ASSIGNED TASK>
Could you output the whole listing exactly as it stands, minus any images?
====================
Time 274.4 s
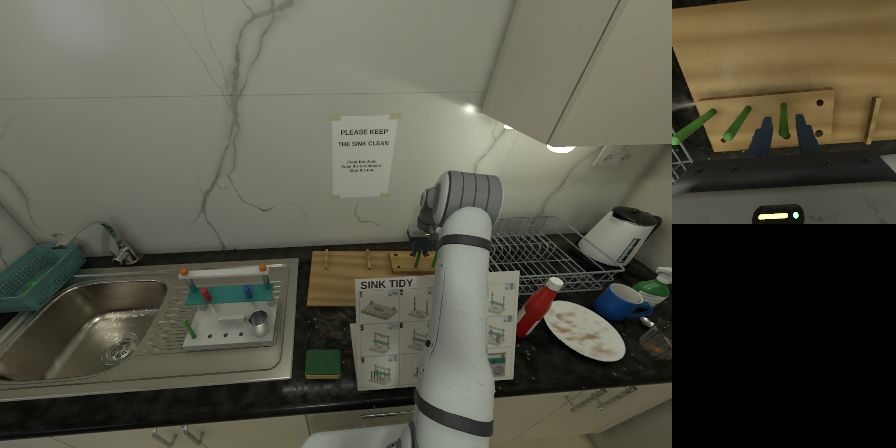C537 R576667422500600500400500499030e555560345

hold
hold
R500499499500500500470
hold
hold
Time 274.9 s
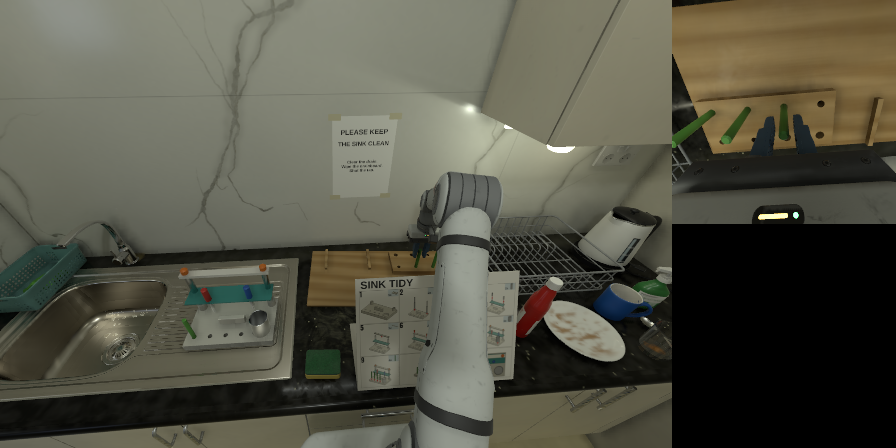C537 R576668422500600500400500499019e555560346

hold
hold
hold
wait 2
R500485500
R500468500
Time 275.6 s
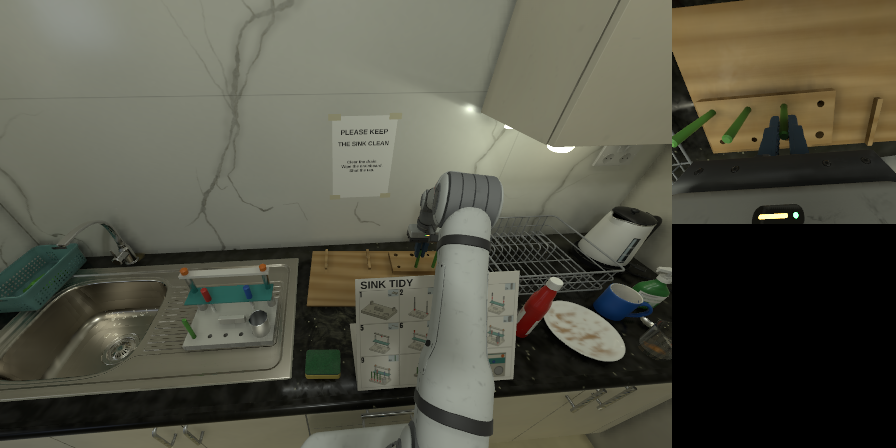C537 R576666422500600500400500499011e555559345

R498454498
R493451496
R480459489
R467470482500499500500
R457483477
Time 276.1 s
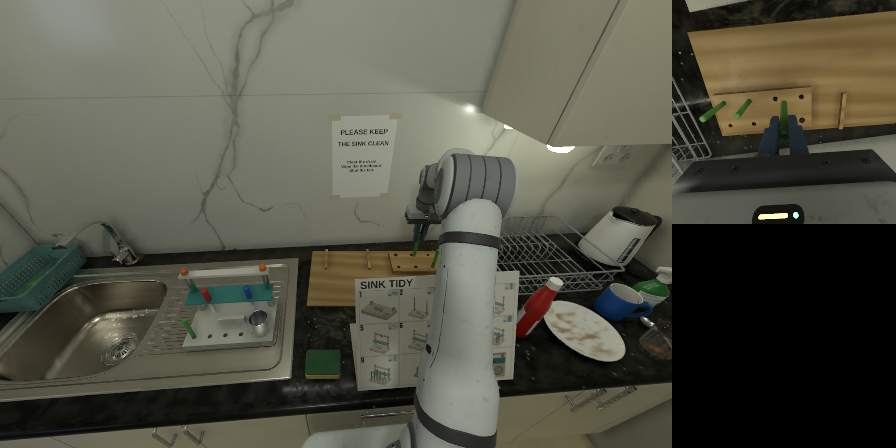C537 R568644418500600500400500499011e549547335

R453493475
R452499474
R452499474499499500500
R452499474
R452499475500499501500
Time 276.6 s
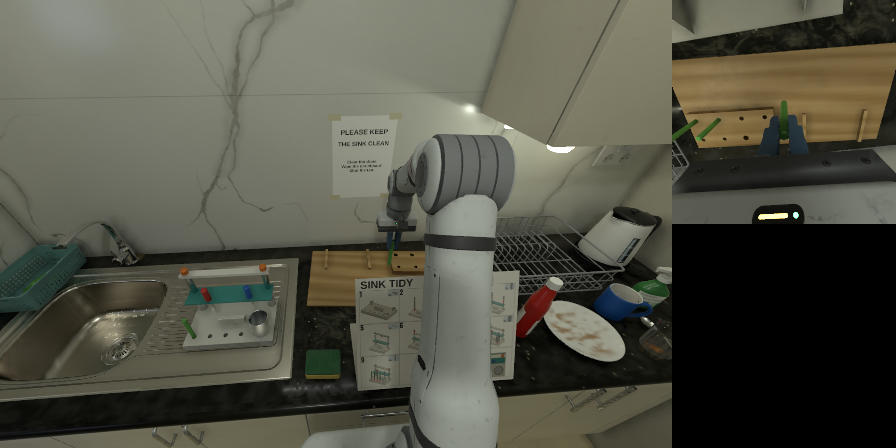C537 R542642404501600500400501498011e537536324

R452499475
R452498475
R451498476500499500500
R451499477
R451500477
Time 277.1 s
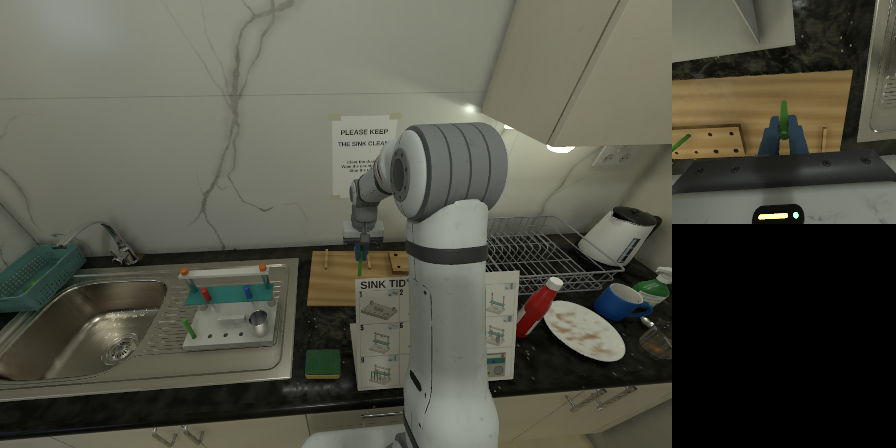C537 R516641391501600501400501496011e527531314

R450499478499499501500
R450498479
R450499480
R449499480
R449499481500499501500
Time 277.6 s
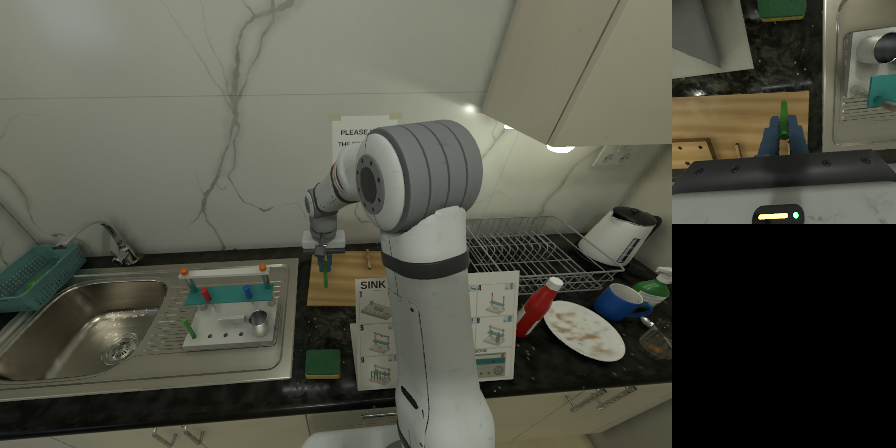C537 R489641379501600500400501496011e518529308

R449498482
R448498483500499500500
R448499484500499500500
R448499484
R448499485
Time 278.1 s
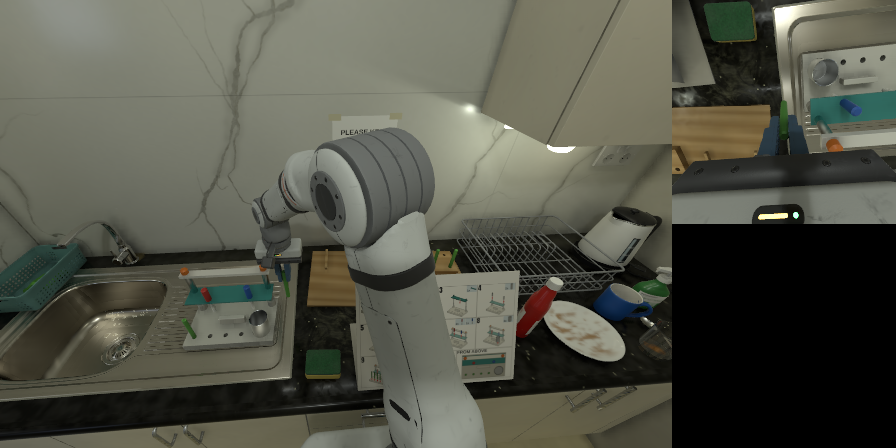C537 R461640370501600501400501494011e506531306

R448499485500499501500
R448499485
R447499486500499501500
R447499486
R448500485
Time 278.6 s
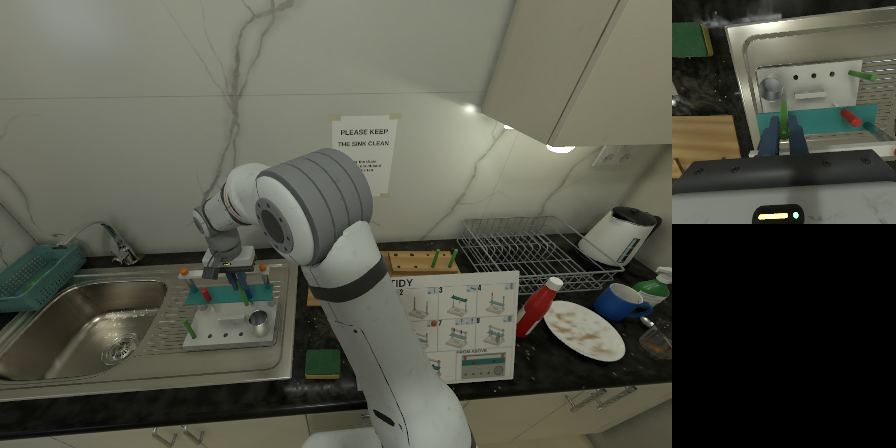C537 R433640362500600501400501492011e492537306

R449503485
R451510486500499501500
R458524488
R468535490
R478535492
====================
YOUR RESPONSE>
Time 274.4 s
C537 R576667422500600500400500499030e555560345

hold
hold
R500499499500500500470
hold
hold
Time 274.9 s
C537 R576668422500600500400500499019e555560346

hold
hold
hold
wait 2
R500485500
R500468500
Time 275.6 s
C537 R576666422500600500400500499011e555559345

R498454498
R493451496
R480459489
R467470482500499500500
R457483477
Time 276.1 s
C537 R568644418500600500400500499011e549547335

R453493475
R452499474
R452499474499499500500
R452499474
R452499475500499501500
Time 276.6 s
C537 R542642404501600500400501498011e537536324

R452499475
R452498475
R451498476500499500500
R451499477
R451500477
Time 277.1 s
C537 R516641391501600501400501496011e527531314

R450499478499499501500
R450498479
R450499480
R449499480
R449499481500499501500
Time 277.6 s
C537 R489641379501600500400501496011e518529308

R449498482
R448498483500499500500
R448499484500499500500
R448499484
R448499485
Time 278.1 s
C537 R461640370501600501400501494011e506531306

R448499485500499501500
R448499485
R447499486500499501500
R447499486
R448500485
Time 278.6 s
C537 R433640362500600501400501492011e492537306

R449503485
R451510486500499501500
R458524488
R468535490
R478535492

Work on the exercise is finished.